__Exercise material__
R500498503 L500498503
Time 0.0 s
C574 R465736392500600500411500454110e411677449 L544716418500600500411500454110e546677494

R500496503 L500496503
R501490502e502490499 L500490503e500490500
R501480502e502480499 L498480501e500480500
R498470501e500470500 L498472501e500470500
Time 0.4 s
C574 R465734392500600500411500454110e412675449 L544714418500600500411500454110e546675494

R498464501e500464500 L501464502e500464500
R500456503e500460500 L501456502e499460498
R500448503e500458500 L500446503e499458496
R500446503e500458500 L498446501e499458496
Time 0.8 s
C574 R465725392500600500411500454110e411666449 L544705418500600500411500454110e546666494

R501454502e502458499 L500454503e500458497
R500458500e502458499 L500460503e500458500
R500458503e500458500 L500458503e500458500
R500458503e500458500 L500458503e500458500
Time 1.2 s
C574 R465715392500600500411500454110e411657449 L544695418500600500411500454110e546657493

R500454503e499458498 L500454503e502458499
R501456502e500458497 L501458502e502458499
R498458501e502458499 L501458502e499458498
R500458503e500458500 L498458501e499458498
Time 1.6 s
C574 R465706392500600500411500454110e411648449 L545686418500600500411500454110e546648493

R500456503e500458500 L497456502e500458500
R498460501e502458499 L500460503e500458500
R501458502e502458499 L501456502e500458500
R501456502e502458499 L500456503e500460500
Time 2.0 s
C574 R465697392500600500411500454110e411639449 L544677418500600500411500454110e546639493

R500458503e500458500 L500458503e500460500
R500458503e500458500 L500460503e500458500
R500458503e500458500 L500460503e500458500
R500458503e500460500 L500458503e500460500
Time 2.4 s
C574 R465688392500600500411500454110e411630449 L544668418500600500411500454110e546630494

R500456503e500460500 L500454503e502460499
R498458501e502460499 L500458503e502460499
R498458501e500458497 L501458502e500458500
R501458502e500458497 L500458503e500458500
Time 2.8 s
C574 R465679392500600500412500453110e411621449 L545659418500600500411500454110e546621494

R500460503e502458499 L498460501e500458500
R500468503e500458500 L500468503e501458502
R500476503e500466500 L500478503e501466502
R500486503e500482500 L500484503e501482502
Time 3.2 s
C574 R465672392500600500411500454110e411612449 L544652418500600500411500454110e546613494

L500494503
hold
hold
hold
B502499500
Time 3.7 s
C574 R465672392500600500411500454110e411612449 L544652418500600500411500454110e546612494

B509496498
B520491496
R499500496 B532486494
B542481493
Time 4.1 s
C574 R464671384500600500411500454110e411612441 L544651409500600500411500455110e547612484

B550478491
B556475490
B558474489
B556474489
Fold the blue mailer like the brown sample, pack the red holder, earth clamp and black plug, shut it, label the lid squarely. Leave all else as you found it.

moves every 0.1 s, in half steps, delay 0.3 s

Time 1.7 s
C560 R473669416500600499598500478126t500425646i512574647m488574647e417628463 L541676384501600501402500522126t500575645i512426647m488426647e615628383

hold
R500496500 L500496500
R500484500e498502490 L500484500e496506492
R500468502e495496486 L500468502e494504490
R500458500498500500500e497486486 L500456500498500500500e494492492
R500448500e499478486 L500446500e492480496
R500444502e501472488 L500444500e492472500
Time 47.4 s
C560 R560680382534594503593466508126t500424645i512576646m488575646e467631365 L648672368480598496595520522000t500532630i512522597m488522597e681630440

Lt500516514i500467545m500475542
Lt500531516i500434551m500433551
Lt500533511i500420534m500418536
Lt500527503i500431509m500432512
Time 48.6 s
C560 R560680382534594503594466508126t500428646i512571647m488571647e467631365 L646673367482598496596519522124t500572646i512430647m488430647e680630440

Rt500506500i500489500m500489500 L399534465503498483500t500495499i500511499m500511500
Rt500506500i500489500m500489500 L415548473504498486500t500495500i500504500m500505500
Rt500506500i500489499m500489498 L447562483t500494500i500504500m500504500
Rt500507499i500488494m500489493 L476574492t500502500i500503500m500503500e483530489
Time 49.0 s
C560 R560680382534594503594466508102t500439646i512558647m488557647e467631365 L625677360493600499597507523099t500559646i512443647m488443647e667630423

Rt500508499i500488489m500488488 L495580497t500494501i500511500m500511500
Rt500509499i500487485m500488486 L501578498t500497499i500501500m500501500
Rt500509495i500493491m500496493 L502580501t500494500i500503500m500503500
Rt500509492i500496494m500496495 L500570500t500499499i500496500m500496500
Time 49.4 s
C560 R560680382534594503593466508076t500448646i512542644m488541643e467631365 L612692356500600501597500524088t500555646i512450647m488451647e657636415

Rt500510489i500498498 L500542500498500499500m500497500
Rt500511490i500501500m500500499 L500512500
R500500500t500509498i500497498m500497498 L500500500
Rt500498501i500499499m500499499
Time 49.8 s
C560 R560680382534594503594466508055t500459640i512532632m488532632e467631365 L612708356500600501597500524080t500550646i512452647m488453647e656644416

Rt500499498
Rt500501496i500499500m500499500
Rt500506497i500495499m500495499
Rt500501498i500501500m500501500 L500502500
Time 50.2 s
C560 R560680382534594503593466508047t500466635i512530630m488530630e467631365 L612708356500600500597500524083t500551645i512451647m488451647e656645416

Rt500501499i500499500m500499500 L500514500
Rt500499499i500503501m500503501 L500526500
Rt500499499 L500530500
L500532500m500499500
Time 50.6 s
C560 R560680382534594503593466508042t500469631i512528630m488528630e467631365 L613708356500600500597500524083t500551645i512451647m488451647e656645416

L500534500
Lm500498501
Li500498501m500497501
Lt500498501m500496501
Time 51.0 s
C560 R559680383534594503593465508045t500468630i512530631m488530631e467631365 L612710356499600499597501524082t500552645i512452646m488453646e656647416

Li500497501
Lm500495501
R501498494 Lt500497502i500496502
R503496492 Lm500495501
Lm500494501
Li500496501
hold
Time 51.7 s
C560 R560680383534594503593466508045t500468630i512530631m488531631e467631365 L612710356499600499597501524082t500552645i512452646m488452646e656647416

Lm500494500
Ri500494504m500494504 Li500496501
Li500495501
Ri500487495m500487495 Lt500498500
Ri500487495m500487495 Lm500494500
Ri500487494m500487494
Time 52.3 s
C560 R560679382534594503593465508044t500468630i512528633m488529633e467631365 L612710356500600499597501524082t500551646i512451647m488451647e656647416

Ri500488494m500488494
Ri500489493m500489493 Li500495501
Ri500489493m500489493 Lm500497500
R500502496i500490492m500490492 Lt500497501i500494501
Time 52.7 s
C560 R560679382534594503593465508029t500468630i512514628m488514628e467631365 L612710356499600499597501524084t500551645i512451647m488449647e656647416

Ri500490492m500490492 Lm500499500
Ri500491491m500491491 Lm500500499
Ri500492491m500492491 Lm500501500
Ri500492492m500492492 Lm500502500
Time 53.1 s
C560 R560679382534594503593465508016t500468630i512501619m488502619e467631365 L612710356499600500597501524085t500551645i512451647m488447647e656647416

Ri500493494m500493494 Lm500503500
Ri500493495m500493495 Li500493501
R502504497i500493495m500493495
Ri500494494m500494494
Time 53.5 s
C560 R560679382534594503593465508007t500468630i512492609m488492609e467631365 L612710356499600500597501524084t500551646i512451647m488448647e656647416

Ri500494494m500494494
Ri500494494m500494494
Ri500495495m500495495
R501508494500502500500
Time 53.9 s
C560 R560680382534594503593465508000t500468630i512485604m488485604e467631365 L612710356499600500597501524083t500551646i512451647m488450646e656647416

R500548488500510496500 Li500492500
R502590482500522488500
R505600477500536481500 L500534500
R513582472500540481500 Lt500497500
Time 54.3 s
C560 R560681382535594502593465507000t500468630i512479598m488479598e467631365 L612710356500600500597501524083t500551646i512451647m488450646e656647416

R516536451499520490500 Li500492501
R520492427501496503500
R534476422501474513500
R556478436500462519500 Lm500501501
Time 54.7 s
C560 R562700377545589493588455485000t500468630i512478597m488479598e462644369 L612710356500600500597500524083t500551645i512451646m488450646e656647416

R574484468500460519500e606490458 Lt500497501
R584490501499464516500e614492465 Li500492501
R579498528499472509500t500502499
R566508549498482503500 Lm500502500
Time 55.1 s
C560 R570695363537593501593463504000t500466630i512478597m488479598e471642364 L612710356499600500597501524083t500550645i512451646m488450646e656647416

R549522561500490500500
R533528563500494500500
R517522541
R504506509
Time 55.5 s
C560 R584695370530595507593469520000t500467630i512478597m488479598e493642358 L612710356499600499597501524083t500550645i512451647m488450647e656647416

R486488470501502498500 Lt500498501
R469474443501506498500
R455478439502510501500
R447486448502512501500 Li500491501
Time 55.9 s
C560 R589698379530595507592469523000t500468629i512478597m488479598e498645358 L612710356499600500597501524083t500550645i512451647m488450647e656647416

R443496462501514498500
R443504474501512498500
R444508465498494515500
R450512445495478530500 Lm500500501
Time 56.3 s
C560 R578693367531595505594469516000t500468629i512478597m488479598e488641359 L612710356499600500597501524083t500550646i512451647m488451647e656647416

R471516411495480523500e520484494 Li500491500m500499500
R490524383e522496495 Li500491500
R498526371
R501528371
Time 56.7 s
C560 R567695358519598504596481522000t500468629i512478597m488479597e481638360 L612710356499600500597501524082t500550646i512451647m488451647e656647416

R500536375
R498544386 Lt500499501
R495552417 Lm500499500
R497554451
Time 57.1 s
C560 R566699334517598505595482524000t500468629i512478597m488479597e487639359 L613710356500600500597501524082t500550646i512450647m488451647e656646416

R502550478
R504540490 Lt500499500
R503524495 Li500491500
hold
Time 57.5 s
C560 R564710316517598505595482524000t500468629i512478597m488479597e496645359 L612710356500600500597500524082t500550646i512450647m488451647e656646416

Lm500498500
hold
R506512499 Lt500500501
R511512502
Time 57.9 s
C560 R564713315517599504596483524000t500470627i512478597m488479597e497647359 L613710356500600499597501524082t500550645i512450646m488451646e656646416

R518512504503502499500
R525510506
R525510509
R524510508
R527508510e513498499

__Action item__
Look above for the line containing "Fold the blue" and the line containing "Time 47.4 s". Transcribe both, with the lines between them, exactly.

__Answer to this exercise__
Fold the blue mailer like the brown sample, pack the red holder, earth clamp and black plug, shut it, label the lid squarely. Leave all else as you found it.

moves every 0.1 s, in half steps, delay 0.3 s

Time 1.7 s
C560 R473669416500600499598500478126t500425646i512574647m488574647e417628463 L541676384501600501402500522126t500575645i512426647m488426647e615628383

hold
R500496500 L500496500
R500484500e498502490 L500484500e496506492
R500468502e495496486 L500468502e494504490
R500458500498500500500e497486486 L500456500498500500500e494492492
R500448500e499478486 L500446500e492480496
R500444502e501472488 L500444500e492472500
Time 47.4 s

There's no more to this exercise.